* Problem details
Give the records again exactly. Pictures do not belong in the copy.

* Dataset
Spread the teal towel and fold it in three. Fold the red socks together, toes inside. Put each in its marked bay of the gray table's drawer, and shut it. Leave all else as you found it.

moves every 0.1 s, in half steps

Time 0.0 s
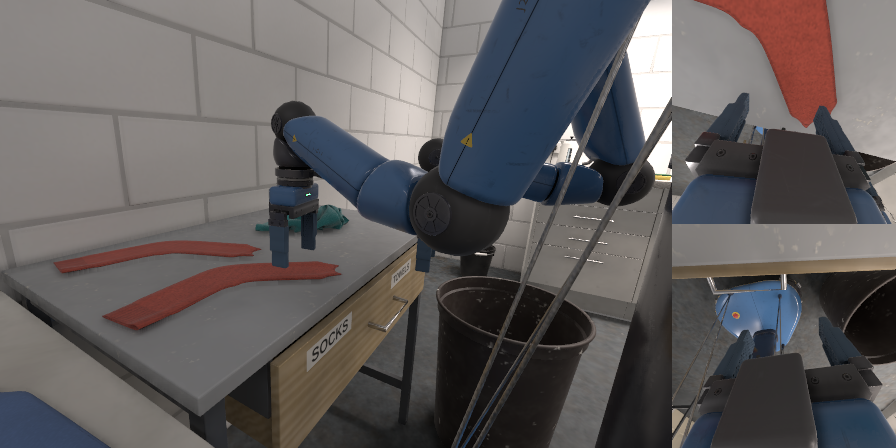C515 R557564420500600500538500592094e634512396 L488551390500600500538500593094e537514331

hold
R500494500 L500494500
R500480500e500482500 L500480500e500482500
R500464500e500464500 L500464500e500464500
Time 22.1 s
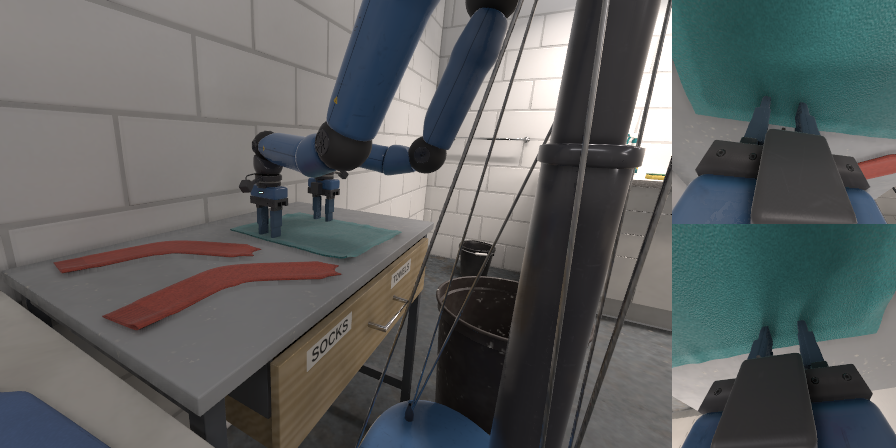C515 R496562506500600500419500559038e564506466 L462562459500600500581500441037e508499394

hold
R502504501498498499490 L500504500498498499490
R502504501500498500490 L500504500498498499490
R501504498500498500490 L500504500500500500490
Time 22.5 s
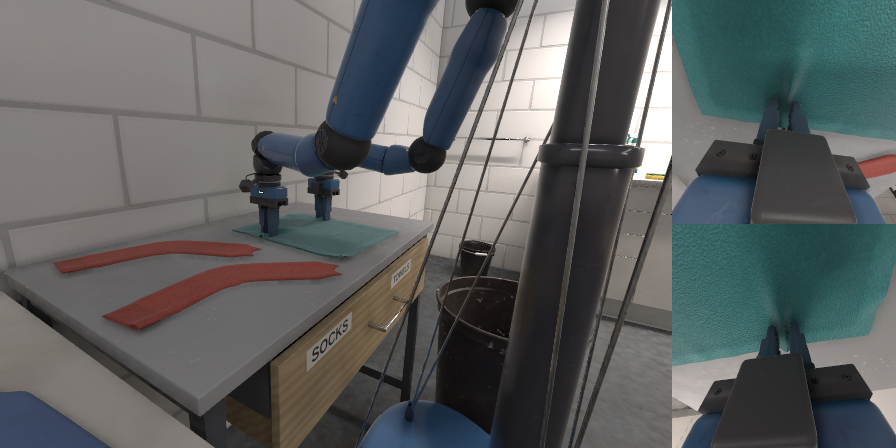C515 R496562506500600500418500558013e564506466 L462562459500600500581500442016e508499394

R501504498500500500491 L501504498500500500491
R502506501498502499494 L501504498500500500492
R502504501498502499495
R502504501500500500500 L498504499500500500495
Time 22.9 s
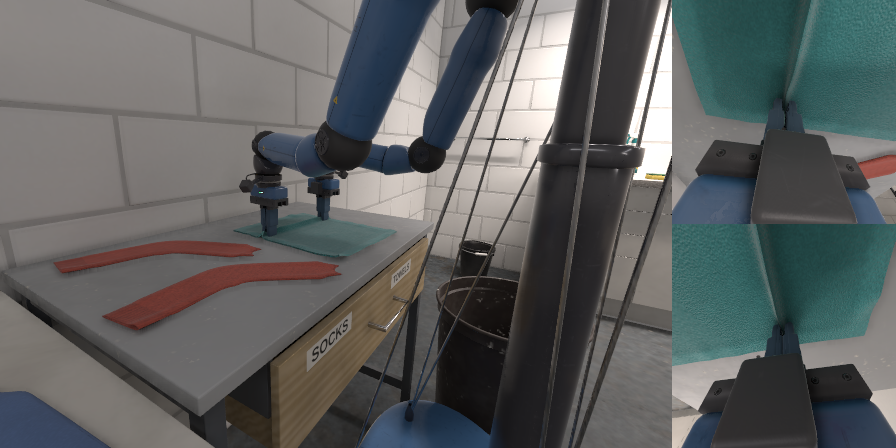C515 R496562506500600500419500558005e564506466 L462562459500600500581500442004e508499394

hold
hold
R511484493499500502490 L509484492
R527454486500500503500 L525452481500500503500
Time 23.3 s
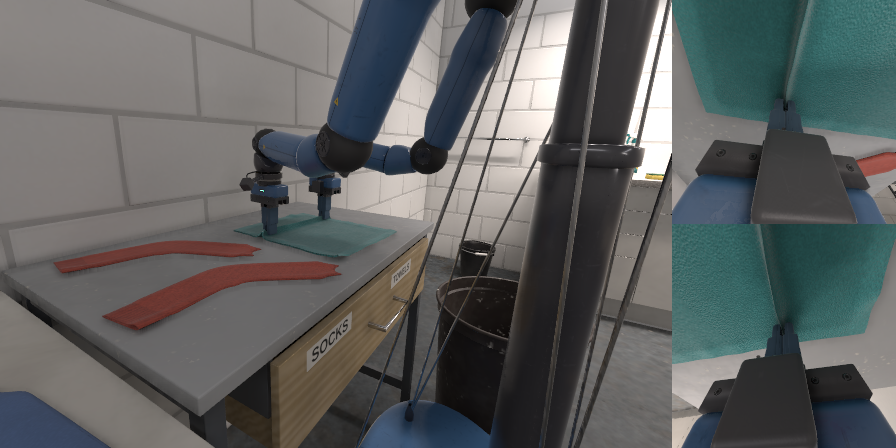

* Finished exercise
Spread the teal towel and fold it in three. Fold the red socks together, toes inside. Put each in its marked bay of the gray table's drawer, and shut it. Leave all else as you found it.

moves every 0.1 s, in half steps

Time 0.0 s
C515 R557564420500600500538500592094e634512396 L488551390500600500538500593094e537514331

hold
R500494500 L500494500
R500480500e500482500 L500480500e500482500
R500464500e500464500 L500464500e500464500
Time 22.1 s
C515 R496562506500600500419500559038e564506466 L462562459500600500581500441037e508499394

hold
R502504501498498499490 L500504500498498499490
R502504501500498500490 L500504500498498499490
R501504498500498500490 L500504500500500500490
Time 22.5 s
C515 R496562506500600500418500558013e564506466 L462562459500600500581500442016e508499394

R501504498500500500491 L501504498500500500491
R502506501498502499494 L501504498500500500492
R502504501498502499495
R502504501500500500500 L498504499500500500495
Time 22.9 s
C515 R496562506500600500419500558005e564506466 L462562459500600500581500442004e508499394

hold
hold
R511484493499500502490 L509484492
R527454486500500503500 L525452481500500503500
Time 23.3 s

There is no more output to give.